2D color map of the INS intensity of $\mathrm{CaN}{\mathrm{i}}_3{\mathrm{P}}_4{\mathrm{O}}_{14}$ as a function of energy transfer (ћω) and momentum transfer ($\left|Q\right|$), measured at 4 K on the MERLIN spectrometer, with incident neutron energy of $E_{\mathrm{i}}=8$, 13, 21, and 40 meV. The color scales show the scattering intensity $S\left(\right|Q|,\omega )$ in an arbitrary unit. The sharp features with strong intensities (on the lower edge of the spectra, over 5–7 meV for $E_{\mathrm{i}}=8\mathrm{meV}$, over 1–4 meV for $E_{\mathrm{i}}=13\mathrm{meV}$, and over 2–8 meV for $E_{\mathrm{i}}=21\mathrm{meV}$) are experimental artifacts caused by defective detector elements. The sharp feature that is observable at the lower energies around $\left|Q\right|\sim 2{\AA }^{-1}$ for $E_{\mathrm{i}}=13\mathrm{meV},\left|Q\right|\sim 2.5{\AA }^{-1}$ for $E_{\mathrm{i}}=21\mathrm{meV}$, and $\left|Q\right|\sim 3.5{\AA }^{-1}$ for $E_{\mathrm{i}}=40\mathrm{meV}$ could be due to some electronic instability in data accusation units in time channels which automatically becomes stable with time [high-temperature patterns above 25 K (Fig. 3)].

Figure 3

2D Color map of the INS intensity of $\mathrm{CaN}{\mathrm{i}}_3{\mathrm{P}}_4{\mathrm{O}}_{14}$ as a function of energy transfer ($ћ\omega$) vs momentum transfer ($\left|Q\right|$) measured on the MERLIN spectrometer. (a)–(c) The inelastic spectra measured with incident neutron energy of $E_{\mathrm{i}}=8\mathrm{meV}$ at 4, 12, and 18 K, respectively. (e)–(l) The INS spectra measured with incident neutron energy of $E_{\mathrm{i}}=21\mathrm{meV}$ at 4, 8, 12, 15, 18, 25, 50, and 100 K, respectively. The color scales show the scattering intensity $S\left(\left|Q\right|,\omega \right)$ in arbitrary units. (d), (m), and (n) The intensity vs energy transfer curves for $E_{\mathrm{i}}=8$ and 21 meV, respectively. For $E_{\mathrm{i}}=8\mathrm{meV}$, the intensities were obtained by integrations over $\left|Q\right|=0–3.5{\AA }^{-1}$ and for $E_{\mathrm{i}}=21$ meV, the integrations were performed over $\left|Q\right|=0–2.3{\AA }^{-1}$).

Figure 4

(a) The measured intensity vs energy transfer curves for $E_{\mathrm{i}}=13$ meV at different temperatures. The instrumental profile is shown by the dashed line (vanadium curve).
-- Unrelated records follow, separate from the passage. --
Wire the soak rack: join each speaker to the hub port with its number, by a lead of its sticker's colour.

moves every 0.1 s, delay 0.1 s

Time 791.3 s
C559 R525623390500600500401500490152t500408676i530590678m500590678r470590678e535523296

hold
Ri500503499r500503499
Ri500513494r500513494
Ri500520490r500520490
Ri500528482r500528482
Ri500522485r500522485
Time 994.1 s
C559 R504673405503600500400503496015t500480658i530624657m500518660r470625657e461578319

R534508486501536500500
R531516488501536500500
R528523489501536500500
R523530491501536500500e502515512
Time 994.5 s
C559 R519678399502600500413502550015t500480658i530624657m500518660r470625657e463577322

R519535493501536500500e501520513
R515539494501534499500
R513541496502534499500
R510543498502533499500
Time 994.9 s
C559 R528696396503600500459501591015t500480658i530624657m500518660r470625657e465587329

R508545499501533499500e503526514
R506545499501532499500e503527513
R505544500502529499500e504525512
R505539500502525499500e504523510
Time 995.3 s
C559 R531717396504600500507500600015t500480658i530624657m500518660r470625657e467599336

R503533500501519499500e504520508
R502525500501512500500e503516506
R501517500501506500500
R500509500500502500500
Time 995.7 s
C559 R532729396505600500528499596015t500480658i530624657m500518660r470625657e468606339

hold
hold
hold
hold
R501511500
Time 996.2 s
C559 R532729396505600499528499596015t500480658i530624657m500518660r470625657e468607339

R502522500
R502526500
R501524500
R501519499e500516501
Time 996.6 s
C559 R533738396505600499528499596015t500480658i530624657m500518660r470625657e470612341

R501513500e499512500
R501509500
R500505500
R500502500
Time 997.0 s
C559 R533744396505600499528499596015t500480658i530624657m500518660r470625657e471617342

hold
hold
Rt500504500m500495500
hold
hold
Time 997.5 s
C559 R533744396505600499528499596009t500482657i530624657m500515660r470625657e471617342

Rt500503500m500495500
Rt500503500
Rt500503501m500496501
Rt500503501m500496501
The intensities were obtained by integrations over $\left|Q\right|=0–1.8{\AA }^{-1}$. The curves are shifted vertically for clarity. (b) The measured curves after subtraction of V curve at 4, 8, 12, 15, 18, 25, and 50 K. (c), (d) The temperature variation of the energy gaps and the integrated intensity, respectively.

Figure 5

(a) Experimentally measured (at 4 K) and (b) simulated (by the spinw program) spin-wave excitation spectra. The strong intensity over 5–7 meV on the lower edge of the experimental spectrum is an artifact caused by defective detector elements. (c) The constant energy cuts as a function of momentum transfer; summed over 0.7–0.8, 0.8–0.9, 0.9–1.0, 1.0–1.1, and 1.1–1.2 meV, respectively. (d) The constant momentum transfer $\left|Q\right|$ cuts over the lower edge of the lowest-energy excitation band illustrating the dispersion of the excitation mode. The solid lines are the guide to the eyes. Cuts are taken for $\left|Q\right|=0.35$, 0.45, 0.55, 0.65, 0.75, 0.85, 0.95, 1.05, 1.15, and $1.25{\AA }^{-1}$ with a width of $0.1{\AA }^{-1}\left(\right|Q|\pm 0.05{\AA }^{-1})$. (e) The momentum dependence of the lower edge of the lowest-energy band. The experimental scattering intensity as a function of (f) energy transfer (integrated over $\left|Q\right|$ range $0–3.5{\AA }^{-1}$) and (g) momentum transfer (integrated over $\mathrm{\Delta }E=1–2.5\mathrm{meV}$), respectively. The spin-wave calculated intensities (red solid lines) are also plotted for comparison. To match with the experimental intensity, a constant scale factor to the calculated intensity has been applied in addition to a constant background. The addition intensity for the experimental spectra over 5–7 meV in (f) appears from the defective detector elements (for details see caption of Fig. 2).

Figure 6

The powder averaged spin-wave excitation spectra for the values, predicted by the DFT calculation for $\mathrm{CaN}{\mathrm{i}}_3{\mathrm{P}}_4{\mathrm{O}}_{14}$, (a) GGA model $J_1=-2.85,J_2=-1.49,J_3=5.63$ and $D=-0.25\mathrm{meV}$, and (b) $\mathrm{GGA}+{\mathrm{U}}_{\mathrm{eff}}$ model $J_1=-1.54,J_2=-0.578,J_3=2.66$ and $D=-0.25\mathrm{meV}$. Color bar represents the intensity in the arb. units.

Figure 7

(a) The simulated dispersion curves along the different crystallographic directions with the derived parameters $J_1=-1.3$, $J_2=-1.05$, $J_3=0.9$, and $D=-0.25$ meV. The intensity variation of the dispersion patterns shown by the color map. (b) The dispersion curves (solid blue lines) along the chain direction ($b$ axis) with the derived parameters $J_2/J_1=0.81$, $J_3/J_1=-0.69$, and $D/J_1=0.19$. The dashed curves represent the nature of the dispersion curves in the absence of the interchain interactions ($J_3=0$). (c) The variation of the dispersion curves with $J_2/J_1$ and $J_3=0$. Discrete energy levels are evident for $J_2=0$.

Figure 8

The local crystal structure of $\mathrm{CaN}{\mathrm{i}}_3{\mathrm{P}}_4{\mathrm{O}}_{14}$ highlighting (by solid ovals) the inter trimer superexchange interaction $J_2$. The arrows indicate the possible movements of the O3 ions upon substitution of a larger ion of similar type such as arsenic (As) at the P1 position.